On a beau croire qu’on est habitué, on l’est jamais vraiment.

Lost Chapter & Last Stand – Pentakill (extrait de l’album III : Lost Chapter)

Ça devient compliqué, avec Rozenn Illiano, pour être tout à fait honnête. Que ce soient les introductions aux chroniques que je consacre à son travail, ou les chroniques elles-mêmes. Vient un moment où il est quand même sacrément difficile de verbaliser ce qui tient plus de la connexion que de la simple appréciation. J’aime son travail à un point où je sais pouvoir prendre n’importe lequel de ses livres et avoir le sentiment de rentrer à la maison après une trop longue journée de travail, dès les premières pages. Autant vous dire qu’en ces temps (trop) troublés, l’analogie prend un sens tout particulier pour moi. J’avais autant envie que besoin de lire un excellent roman qui me touche – sans volonté d’offense à d’autres lectures récentes – et le timing avec sa prochaine ressortie en numérique me paraissait lier le très agréable à l’utile. Le fait est que j’aime tellement le travail de cette autrice si atypique, si singulière dans mon paysage littéraire, que j’ai envie de l’aider au maximum de mes moyens.

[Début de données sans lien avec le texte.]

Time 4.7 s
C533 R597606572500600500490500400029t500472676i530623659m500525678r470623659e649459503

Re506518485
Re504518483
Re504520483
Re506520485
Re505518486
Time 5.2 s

Je vais donc m’efforcer d’aller, une fois encore, au delà de mes compliments les plus évidents et récurrents pour vous parler d’Érèbe, et vous expliquer en détails pourquoi c’est, comme toujours, trop bien (au delà du simple fait que je l’ai dévoré en 2 jours, en étant raisonnable).

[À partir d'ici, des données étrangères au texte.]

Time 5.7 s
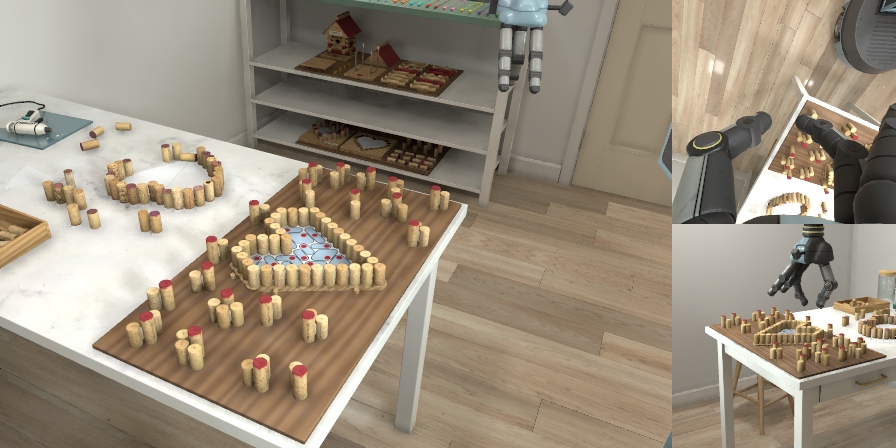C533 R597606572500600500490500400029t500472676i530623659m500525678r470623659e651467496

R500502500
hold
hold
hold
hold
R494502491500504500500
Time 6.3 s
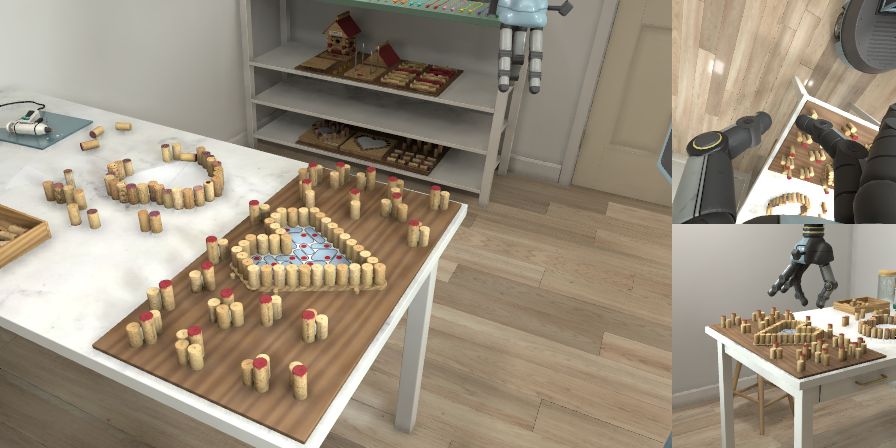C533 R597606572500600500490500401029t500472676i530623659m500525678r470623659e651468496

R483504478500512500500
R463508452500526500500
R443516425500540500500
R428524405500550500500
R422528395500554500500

1888, à Paris. Lisbeth, jeune fille de bonne famille anglaise partie de Londres, se retrouve piégée dans une vie qu’elle ne veut pas et dont elle ne semble pas pouvoir se défaire. Mais surviennent alors d’étranges rêves lucides dans un lieu étrange, où elle rencontre un certain Eliott, qui semble pouvoir partager le lieu et ses nuits avec elle. Ensemble ils explorent Érèbe, ce royaume onirique qui leur appartient ; mais ce qui était leur rêve semble assez vite devenir leur cauchemar. Iels devront en apprendre plus pour échapper à ce qui se révèle finalement une malédiction.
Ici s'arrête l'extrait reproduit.